The final solution for COPE was to protocolise two separate doses according to ‘usual practice’: the obstetricians would use 10 IU i.v. over 2 min for vaginal births, whilst the anaesthetists would give 5 IU to those having caesarean section. The argument is that those having a caesarean are more likely to have excessive blood loss and to have spinal anaesthesia-related hypotension. In both circumstances, the study training in all 40 maternity recruitment sites would stress the need for injection over at least 2 min, and dilution in 10 ml saline to facilitate this. This would aim to sensitise obstetricians and midwives to the hypotensive effects of oxytocin, whilst retaining ‘normal practice’ control arms.

So, if you are running COPE in your maternity unit, give some thought to the way in which the protocol has been adjusted to reflect normal practice. And if you’re not (and why not?), then this story provides lessons on how working in silos can lead to the evolution of markedly different care pathways for the same problem. Drug safety and efficacy are both critical features of clinical pharmacology, and a focus on either in isolation is unhelpful: real progress is best achieved when we consider both of these to achieve the optimum final outcome. 

Professor Andrew D. Weeks on behalf of the COPE Study Team

Professor of International Maternal Health

University of Liverpool

Twitter: @adweeks

References

1. Balki M, Ronayne M, Davies S, et al. Minimum oxytocin dose requirement after cesarean delivery for labor arrest. Obstetrics and Gynecology 2006; 107: 45-50. 

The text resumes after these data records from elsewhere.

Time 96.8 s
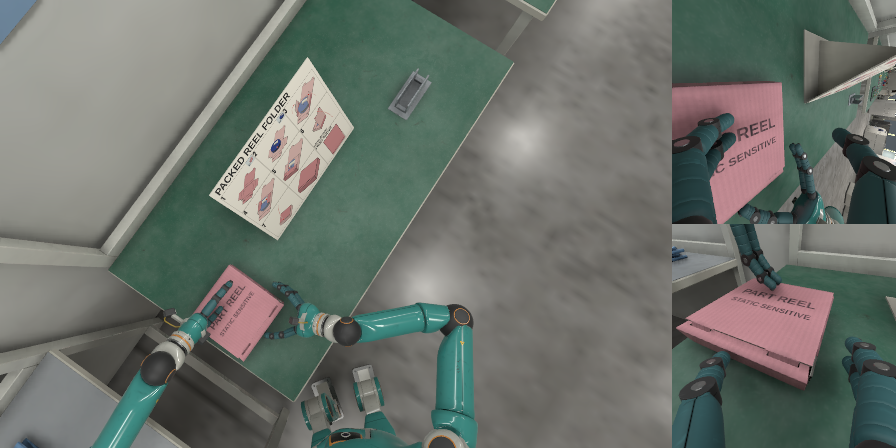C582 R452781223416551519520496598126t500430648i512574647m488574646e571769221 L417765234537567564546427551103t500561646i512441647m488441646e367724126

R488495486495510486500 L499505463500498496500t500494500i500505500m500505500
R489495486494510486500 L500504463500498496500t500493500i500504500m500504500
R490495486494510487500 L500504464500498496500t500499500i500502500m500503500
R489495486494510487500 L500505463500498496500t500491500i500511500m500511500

2. Drew T, Balki M. What does basic science tell us about the use of uterotonics? Best Practice and Research Clinical Obstetrics and Gynaecology 2019; 61: 3-14. 

3. Why Mothers Die 1997–99. Report on Confidential Enquiries into Maternal Deaths in the United Kingdom. London: Royal College of Obstetricians & Gynaecologists, 2001.

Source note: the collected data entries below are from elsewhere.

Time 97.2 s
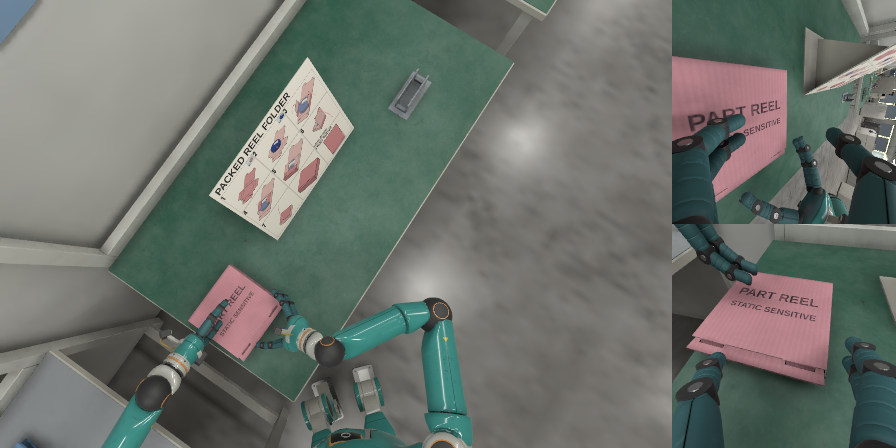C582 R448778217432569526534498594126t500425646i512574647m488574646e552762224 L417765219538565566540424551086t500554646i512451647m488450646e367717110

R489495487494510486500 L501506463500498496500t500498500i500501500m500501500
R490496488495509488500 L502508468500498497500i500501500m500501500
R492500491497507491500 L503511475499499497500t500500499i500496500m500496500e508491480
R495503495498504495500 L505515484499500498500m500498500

4. Heesen M, Carvalho B, Carvalho JCA, et al. International consensus statement on the use of uterotonic agents during caesarean section. Anaesthesia 2019; 74: 1305-19. 

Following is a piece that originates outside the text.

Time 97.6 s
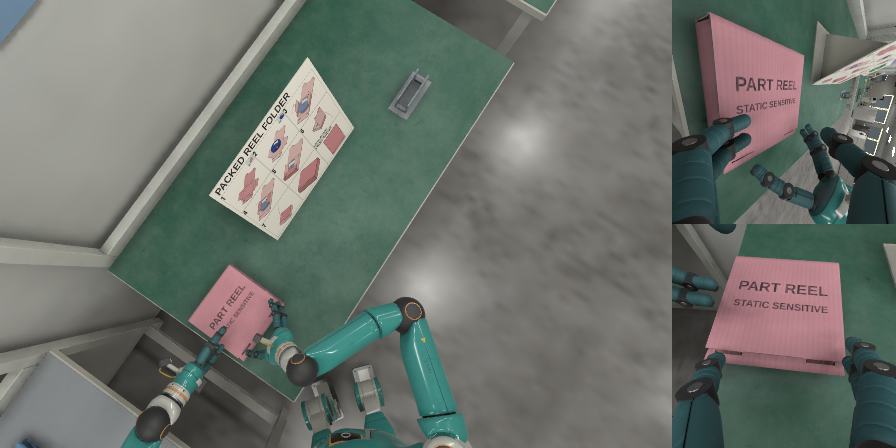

5. Adnan N, Conlan-Trant R, McCormick C, Boland F, Murphy DJ. Intramuscular versus intravenous oxytocin to prevent postpartum haemorrhage at vaginal delivery: randomised controlled trial. British Medical Journal 2018; 362: k3546.

6. Charles D, Anger H, Dabash R, et al. Intramuscular injection, intravenous infusion, and intravenous bolus of oxytocin in the third stage of labor for prevention of postpartum hemorrhage: a three-arm randomized control trial. BMC Pregnancy and Childbirth 2019; 19: 38. 

7. National Institute for Health and Care Excellence. Intrapartum care for healthy women and babies. Clinical guideline [CG190], 2017 https://www.nice.org.uk/guidance/cg190 (accessed 30/7/2020). 

8. Vogel JP, Williams M, Gallos I, Althabe F, Oladapo OT. WHO recommendations on uterotonics for postpartum haemorrhage prevention: what works, and which one? BMJ Global Health 2019; 4: e001466.